Proposal: Automated analysis of open source ecosystems based on Awesome lists (#6)

This commit is contained in:
Tobias Augspurger 2022-01-14 04:38:21 +01:00 committed by GitHub
parent 092b3f63cb
commit 6fc1abeeec
No known key found for this signature in database
GPG Key ID: 4AEE18F83AFDEB23
1 changed files with 47 additions and 0 deletions

View File

@ -0,0 +1,47 @@
### Title
Automated analysis of open source ecosystems based on Awesome Lists
### Short description
The fully automated processing of Awesome lists allows the health of various open source ecosystems to be captured and analyzed. This gives developers, user and contributors a better understanding whether additional resources are needed and which software packages have a healthy community and development.
### Author(s)
Ly0n
### Proposal body
So-called Awesome List are a central part of the open source ecosystem. They allow developers to get an overview of open source projects in different areas. A cross-platform search engine for open source projects does not yet exist. Therefore, they represent the central dictionary for the most diverse areas within the open source ecosystem.
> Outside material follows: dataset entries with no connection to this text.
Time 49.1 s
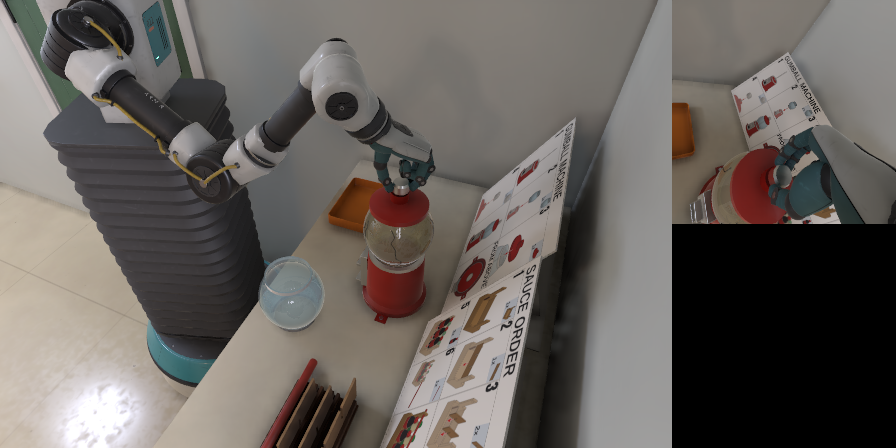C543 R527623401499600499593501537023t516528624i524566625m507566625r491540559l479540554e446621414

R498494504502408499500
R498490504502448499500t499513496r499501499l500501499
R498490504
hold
The Awesome.re website offers a central point of contact here, as it provides an overview of all subdomains. The central task of this list is to make projects within a subject area easier to find. Thus, users can browse appropriate resources. At the same time, developers can check which projects already exist, so that resources are concentrated and the wheel is not always reinvented.
The OpenSustain.tech website is based on such an Awesome list, and we are currently working on an open source tooling to analyze the state of the open source ecosystem in the area of climate change related open source technology.
Most of the projects are linked to GitHub or GitLab repository of the underlying project. Therefore, we are able to analyze every project via the platform API to extract meta data from the listed projects. In this way, various health indicators are extracted for every active and listed project within the ecosystem like:
* Last Activity
* Elephant Factor ( How much does the project depend on a single person)
* Number of Reviews per Pull Request
* Ratio of Closed to Open Issue
* Mean Time until an issue is closed
* ...
Here you will find the first running prototype for our study.
https://github.com/protontypes/AwesomeCure
The extracted data on the projects for our study: https://airtable.com/shr9we419r2TkpLkc
The data on the organizations with the ecosystem: https://airtable.com/shrBuNq6VkQQDzB36
I am convinced that the method of our study can be applied to other open source areas as well. Since all official Awesome lists are checked with a linter to the standard "awesome" format, we should be able to develop our tools generically so that they can be used everywhere. That is why we plan to release the tooling for our study as a seperated open source project. This should make it possible to easily repeat the study in the future and to transfer our method to other lists.
### Due diligence
1. **What related work has already been done in this area?** We developed a first very simple prototype: https://github.com/protontypes/AwesomeCure
2. **How is this proposal innovative -- what distinguishes it from other related work?** No one has yet developed a tool to study the health of hundreds of open source projects at the same time.
3. **Who is your doer -- who will execute the proposed work?** I'm leading the development of this tool. Unfortunately, I am the only experienced developer within the team at the moment.
4. **How might this work be sustained long-term after an initial seed grant?** I see the opportunity to use these tools to advise companies on how to use, co-develop, and invest in open source. Basic funding is possible on a donation basis. Services for companies also allow to generate revenue for the project.
### Resources needed
I would need more experienced software developers to make the project usable for different types of awesome lists. Also, it would be good to have a company as a customer to include their needs in the developers. Advice would also be helpful from people with sufficient experience in this area to weigh different use cases. A grant would help me to free up enough capacity for the project to turn it into a professional open source tool in the medium term.